Specific dietary elements may significantly effect the progression of CKD. Diets containing high amounts of fish provide omega-3 and polyunsaturated fatty acids (PUFAs), which are considered to be beneficial to vascular health. Dr. Julie Lin, Brigham and Women’s Hospital, Boston, Massachusetts, presented the results of an observational longitudinal cohort study of 3256 Caucasian women. Average age at baseline in 2000 was 56 years. These women were a subgroup of the Nurse’s Health Study of 121,000 women that began in 1976. At baseline, 205 women had microalbuminuria. At the end of the 11-year study period, 381 participants (11.7%) had a decline in eGFR of >30%. The multivariate adjusted OR for eGFR decline =30% in women who ate 2 or more servings of fish per week compared to those who ate less than 1 serving per week was 0.71 (95% CI, 0.5-1.0).
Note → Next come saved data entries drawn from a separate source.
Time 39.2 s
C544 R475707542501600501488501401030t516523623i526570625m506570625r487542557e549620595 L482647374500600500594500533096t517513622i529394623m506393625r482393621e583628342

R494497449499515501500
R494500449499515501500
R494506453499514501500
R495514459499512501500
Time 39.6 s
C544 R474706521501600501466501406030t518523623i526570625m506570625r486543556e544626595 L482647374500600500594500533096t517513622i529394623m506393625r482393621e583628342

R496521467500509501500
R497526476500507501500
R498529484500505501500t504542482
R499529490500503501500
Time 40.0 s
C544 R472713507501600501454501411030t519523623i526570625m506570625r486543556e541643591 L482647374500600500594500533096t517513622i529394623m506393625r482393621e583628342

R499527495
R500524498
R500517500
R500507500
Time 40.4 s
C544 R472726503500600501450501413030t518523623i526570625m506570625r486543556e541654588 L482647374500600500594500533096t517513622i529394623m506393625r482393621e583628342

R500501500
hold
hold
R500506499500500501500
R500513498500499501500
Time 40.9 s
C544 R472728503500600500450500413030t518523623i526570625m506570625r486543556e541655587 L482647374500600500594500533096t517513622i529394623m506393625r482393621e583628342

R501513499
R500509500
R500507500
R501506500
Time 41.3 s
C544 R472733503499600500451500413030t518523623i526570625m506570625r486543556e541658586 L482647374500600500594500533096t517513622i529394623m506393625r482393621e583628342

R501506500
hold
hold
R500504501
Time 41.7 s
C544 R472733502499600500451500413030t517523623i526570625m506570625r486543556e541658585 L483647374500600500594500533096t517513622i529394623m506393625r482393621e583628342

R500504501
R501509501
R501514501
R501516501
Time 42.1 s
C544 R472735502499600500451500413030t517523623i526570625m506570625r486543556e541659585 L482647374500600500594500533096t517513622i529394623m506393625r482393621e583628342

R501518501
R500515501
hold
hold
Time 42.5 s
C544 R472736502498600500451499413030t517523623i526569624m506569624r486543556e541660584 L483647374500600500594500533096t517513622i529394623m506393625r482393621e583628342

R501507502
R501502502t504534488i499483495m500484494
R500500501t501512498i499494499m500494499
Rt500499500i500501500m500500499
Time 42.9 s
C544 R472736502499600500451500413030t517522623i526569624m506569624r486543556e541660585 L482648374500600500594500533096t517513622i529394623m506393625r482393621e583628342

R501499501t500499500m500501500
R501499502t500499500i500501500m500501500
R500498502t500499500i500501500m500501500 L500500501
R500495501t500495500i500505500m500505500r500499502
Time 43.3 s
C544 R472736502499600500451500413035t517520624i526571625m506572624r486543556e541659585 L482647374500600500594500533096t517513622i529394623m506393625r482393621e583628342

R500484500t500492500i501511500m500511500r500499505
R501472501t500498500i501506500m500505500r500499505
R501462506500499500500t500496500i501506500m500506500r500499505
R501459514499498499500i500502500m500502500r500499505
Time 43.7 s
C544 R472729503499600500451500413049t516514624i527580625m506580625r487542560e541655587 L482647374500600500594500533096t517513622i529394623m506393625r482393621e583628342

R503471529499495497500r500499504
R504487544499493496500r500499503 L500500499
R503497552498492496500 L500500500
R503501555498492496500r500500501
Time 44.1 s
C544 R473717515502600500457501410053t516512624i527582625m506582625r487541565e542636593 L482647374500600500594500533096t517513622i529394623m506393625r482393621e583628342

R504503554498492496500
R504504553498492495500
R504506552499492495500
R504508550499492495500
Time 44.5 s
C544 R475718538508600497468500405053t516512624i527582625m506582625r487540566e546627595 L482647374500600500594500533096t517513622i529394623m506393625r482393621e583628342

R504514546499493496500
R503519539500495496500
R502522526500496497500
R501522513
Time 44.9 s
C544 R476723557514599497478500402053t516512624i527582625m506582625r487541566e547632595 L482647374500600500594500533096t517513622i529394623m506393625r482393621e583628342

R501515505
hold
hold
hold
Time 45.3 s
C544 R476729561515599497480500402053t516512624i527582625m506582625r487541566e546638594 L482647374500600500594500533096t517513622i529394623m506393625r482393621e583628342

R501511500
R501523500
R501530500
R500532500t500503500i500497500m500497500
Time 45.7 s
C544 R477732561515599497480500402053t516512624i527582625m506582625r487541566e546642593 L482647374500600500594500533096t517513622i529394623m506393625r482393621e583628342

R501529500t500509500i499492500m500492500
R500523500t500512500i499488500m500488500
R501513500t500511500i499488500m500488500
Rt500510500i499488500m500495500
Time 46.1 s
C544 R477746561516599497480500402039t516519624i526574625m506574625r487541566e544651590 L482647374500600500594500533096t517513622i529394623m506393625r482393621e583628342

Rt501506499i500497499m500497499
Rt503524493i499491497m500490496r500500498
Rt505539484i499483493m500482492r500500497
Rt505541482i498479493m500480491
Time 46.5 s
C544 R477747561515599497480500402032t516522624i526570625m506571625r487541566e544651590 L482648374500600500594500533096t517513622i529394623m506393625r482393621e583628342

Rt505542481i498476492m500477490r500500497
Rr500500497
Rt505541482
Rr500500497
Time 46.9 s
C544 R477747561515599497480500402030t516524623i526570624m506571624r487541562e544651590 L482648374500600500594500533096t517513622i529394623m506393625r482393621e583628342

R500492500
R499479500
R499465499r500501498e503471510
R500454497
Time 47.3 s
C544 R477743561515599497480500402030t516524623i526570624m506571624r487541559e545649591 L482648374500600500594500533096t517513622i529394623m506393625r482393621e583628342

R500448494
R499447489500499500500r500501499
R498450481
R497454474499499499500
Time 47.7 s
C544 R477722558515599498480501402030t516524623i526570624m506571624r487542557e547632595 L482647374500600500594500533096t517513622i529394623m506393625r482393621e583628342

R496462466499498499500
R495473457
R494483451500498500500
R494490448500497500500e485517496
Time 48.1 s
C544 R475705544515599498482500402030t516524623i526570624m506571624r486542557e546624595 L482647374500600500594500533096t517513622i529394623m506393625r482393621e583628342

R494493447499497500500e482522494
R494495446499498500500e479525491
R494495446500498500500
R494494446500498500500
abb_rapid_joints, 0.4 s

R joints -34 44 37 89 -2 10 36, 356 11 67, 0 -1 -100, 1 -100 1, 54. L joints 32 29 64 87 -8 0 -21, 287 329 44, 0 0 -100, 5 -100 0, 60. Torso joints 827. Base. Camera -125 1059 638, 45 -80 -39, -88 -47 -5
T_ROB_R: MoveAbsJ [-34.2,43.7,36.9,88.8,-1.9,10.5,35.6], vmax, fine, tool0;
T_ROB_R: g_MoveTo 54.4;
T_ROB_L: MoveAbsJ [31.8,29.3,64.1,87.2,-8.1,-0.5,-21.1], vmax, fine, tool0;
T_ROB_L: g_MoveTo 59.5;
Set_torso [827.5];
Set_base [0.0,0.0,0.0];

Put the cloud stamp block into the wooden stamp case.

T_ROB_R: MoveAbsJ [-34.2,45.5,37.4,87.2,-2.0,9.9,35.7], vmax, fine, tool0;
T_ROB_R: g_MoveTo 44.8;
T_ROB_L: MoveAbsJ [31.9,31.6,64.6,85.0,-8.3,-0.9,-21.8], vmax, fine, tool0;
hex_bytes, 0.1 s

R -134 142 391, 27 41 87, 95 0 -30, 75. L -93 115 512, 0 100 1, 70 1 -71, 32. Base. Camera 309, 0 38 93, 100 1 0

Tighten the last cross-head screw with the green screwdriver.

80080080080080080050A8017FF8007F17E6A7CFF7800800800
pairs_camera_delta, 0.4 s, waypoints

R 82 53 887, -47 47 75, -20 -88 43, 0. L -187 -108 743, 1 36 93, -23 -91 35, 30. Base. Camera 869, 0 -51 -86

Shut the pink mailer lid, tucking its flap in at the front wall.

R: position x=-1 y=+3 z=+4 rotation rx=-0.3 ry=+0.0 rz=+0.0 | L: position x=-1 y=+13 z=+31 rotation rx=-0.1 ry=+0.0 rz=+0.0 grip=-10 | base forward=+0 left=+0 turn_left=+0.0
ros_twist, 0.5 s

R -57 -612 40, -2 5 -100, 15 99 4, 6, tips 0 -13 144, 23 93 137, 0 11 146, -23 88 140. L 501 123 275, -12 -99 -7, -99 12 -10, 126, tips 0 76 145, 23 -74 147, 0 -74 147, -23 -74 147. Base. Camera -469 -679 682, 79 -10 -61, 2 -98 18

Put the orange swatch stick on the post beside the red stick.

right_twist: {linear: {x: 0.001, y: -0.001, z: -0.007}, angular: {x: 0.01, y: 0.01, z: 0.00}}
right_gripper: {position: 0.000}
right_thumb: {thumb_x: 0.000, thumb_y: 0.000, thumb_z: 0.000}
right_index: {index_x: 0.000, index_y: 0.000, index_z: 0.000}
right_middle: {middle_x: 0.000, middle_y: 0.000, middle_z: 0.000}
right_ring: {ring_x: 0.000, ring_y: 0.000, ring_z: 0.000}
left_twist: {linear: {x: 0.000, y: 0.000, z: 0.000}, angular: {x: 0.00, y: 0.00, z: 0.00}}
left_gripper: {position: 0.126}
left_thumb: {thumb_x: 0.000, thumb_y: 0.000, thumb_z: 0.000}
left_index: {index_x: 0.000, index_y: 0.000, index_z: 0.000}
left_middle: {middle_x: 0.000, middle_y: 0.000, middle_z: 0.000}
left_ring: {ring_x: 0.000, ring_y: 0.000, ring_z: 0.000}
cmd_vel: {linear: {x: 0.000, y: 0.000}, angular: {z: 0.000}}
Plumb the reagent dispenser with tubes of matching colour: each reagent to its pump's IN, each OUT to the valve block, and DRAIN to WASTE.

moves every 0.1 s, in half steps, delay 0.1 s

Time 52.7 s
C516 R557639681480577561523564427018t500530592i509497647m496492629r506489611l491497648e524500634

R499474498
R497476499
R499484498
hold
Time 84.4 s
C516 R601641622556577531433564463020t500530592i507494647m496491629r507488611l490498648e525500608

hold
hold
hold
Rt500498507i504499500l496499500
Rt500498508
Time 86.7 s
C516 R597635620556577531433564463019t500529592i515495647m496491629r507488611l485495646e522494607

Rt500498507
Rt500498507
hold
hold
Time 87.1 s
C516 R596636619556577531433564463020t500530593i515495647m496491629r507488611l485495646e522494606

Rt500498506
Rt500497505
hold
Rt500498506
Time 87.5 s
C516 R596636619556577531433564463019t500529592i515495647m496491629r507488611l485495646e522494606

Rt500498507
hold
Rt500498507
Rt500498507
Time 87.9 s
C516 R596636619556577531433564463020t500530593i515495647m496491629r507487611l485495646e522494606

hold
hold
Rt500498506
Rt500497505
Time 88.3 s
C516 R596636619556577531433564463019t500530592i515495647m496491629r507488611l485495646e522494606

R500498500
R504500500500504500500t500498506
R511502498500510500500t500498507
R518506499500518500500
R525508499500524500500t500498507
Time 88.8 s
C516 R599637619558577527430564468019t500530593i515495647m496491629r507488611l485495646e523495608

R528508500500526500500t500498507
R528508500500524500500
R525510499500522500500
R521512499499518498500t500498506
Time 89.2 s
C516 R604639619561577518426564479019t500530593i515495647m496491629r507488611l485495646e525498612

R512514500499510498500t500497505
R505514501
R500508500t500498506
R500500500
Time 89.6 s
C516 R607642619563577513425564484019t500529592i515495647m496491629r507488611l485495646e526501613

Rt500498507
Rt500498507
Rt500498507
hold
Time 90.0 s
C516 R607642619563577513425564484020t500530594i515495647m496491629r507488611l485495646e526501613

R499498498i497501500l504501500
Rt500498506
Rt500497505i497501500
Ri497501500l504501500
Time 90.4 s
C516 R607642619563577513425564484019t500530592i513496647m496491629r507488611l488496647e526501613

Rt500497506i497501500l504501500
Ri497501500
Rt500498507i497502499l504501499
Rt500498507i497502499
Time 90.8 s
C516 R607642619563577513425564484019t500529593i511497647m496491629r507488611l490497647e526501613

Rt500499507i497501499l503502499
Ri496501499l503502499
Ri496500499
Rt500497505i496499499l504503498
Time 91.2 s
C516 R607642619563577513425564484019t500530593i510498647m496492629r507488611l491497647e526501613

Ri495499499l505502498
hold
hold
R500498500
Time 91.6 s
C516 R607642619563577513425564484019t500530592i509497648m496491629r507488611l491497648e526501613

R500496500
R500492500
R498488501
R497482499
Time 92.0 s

Dr. Lin noted that significant ORs were also seen for high vs. low sodium intake (OR 1.61) and for 2 or more servings of diet soda per day vs. <1 serving/month (OR 1.86) in this study. She speculated that the reduced kidney damage associated with fish consumption might be the result of the anti-inflammatory properties of PUFA or BP reduction caused by PUFA.

There were several other presentations on the effects of diet on kidney disease. One showed that high salt intake causes long-term increases in BP and kidney damage in the general population, not just in “salt-sensitive” individuals. Another, based on animal studies, indicated that kidney damage from long-term fructose ingestion is caused by elevations in uric acid.

Summary

Advances in the understanding of the processes leading to both CKD and associated CVD, as well as progress in elucidating the pathological processes that lead to CV morbidity in patients with kidney disease, are providing a stronger rationale on which to base preventive and therapeutic regimens to provide optimal outcomes for patients with renal disease. The role of lipid-lowering therapy in providing a benefit to cardiac outcomes in CKD by aggressively lowering LDL-C levels using combination simvastatin/ezetimibe was demonstrated in trial findings presented here at the WCN.